Monday, February 11, 2008
Three for three
So, a couple days ago I said I was salivating at the thought of seeing Hair in Central Park this summer. I wish I could say the same about these other projects, but my feelings are decidedly mixed. Here are my thoughts, along with some ideas for alternatives. Any producers reading this, you know where to find me.
Gone with the Wind: Am I the only one who thinks that a musical version of Gone with the Wind, which opens in London's West End in April, is a supremely bad idea? I'm sure director Trevor Nunn's intentions are good. But the depictions of black people in the 1939 movie are stereotypical and offensive, and I don't see how they'll be any better on stage. The thought of singing and dancing slaves makes me cringe. And casting Jill Paice as Scarlett O'Hara only confirms my queasiness. She was wonderful in Curtins as the sweet ingenue. But this article in Playbill refers to Scarlett as a "steely Southern belle." Paice just doesn't strike me as steely enough.
My alternative: You want to make a musical out of a classic movie, how about my favorite movie of all time: Casablanca. It's arguably just as well known and beloved as GWTW, and it has some of the same elements: a love story set against a wartime backdrop, strong male and female lead characters, memorable supporting roles. Plus, the 1942 film has an element of suspense and this time, our hero and heroine are on the right side of a moral issue.
Shrek: I'm kind of ambivalent about the musical version of the 2001 animated film centering around a large green ogre, which begins previews at The Broadway Theatre on Nov. 8. Although it probably doesn't matter what I think since I'm about 40 years older than the target audience and I don't have any small children to bring. On one hand, I think it's great that another movie, oops I mean musical, is opening on Broadway that's geared to young children and their parents. One of the great things about Broadway is the range of entertainment for all ages. On the other hand, I saw the first Shrek movie and I don't remember being all that bowled over by it. The only character I really liked was Eddie Murphy as the donkey. Now if he were going to be in the Broadway musical, I'd buy a ticket.

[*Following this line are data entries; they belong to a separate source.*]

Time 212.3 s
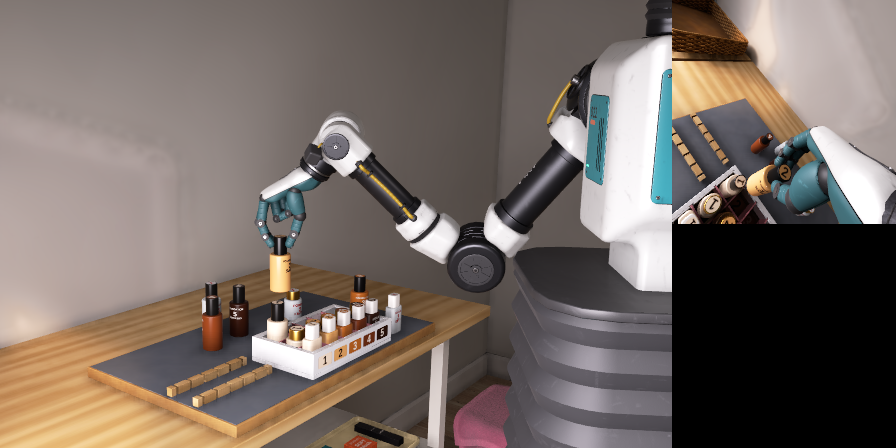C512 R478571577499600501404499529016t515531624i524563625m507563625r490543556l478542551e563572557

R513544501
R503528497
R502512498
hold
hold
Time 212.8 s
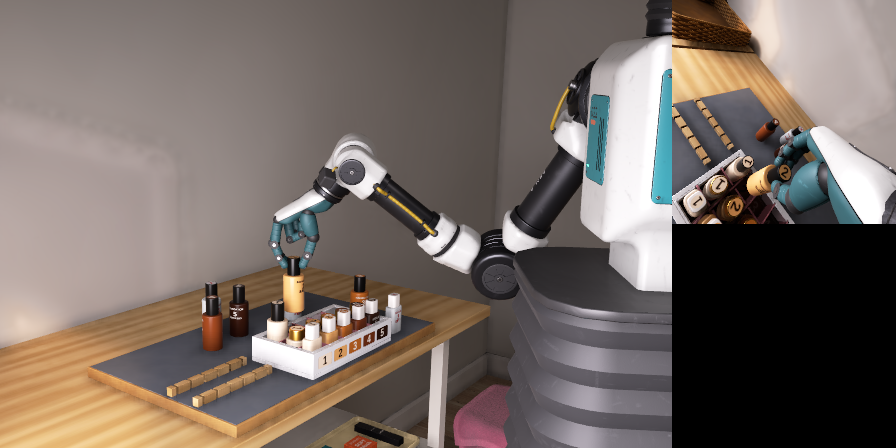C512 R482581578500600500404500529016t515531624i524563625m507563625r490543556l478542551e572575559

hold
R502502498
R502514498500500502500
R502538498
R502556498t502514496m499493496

My alternative: Disney's One Hundred and One Dalmations. The 1961 classic has a love story, a great villain in the appropriately named Cruella De Vil, and a cute floppy-eared supporting cast. Plus, the male lead in the movie, Roger Radcliffe, is a professional songwriter. How perfect is that for a musical! I'm not sure how they'd get 101 dogs on stage. I admit that's a major stumbling block. Dancers in doggie suits probably wouldn't cut it. Maybe they could go the route of the horses in Equus and wear abstract wire Dalmation heads. Or maybe Julie Taymor could whip something up, a la The Lion King.
Yentl: A musical version of the 1983 Barbra Streisand movie about a girl who disguises herself as a boy to study in an Eastern European yeshiva is being considered by husband-and-wife songwriters Marilyn and Alan Bergman. I guess this is more in the Shrek category. I'm not opposed to it, I'm just not all that excited about it. And haven't we seen this before? It's like Fiddler on the Roof meets Shakespeare in Love. But do we need another Fiddler when the first one is still perfectly fit?
My alternative: What I'd really like to see is a musical that looks at contemporary Jewish life. So I'm recommending the very funny 2006 chick-lit novel by Laurie Gwen Shapiro called The Matzo Ball Heiress. The heroine, Heather Greenblotz, of Greenblotz Matzo, tries to save the ailing family business by pulling her quirky, far-flung and emphatically secular relatives together for a Passover seder to be broadcast on the Food Channel. Complications ensue, but needless to say, by the end she finds the kosher man of her dreams.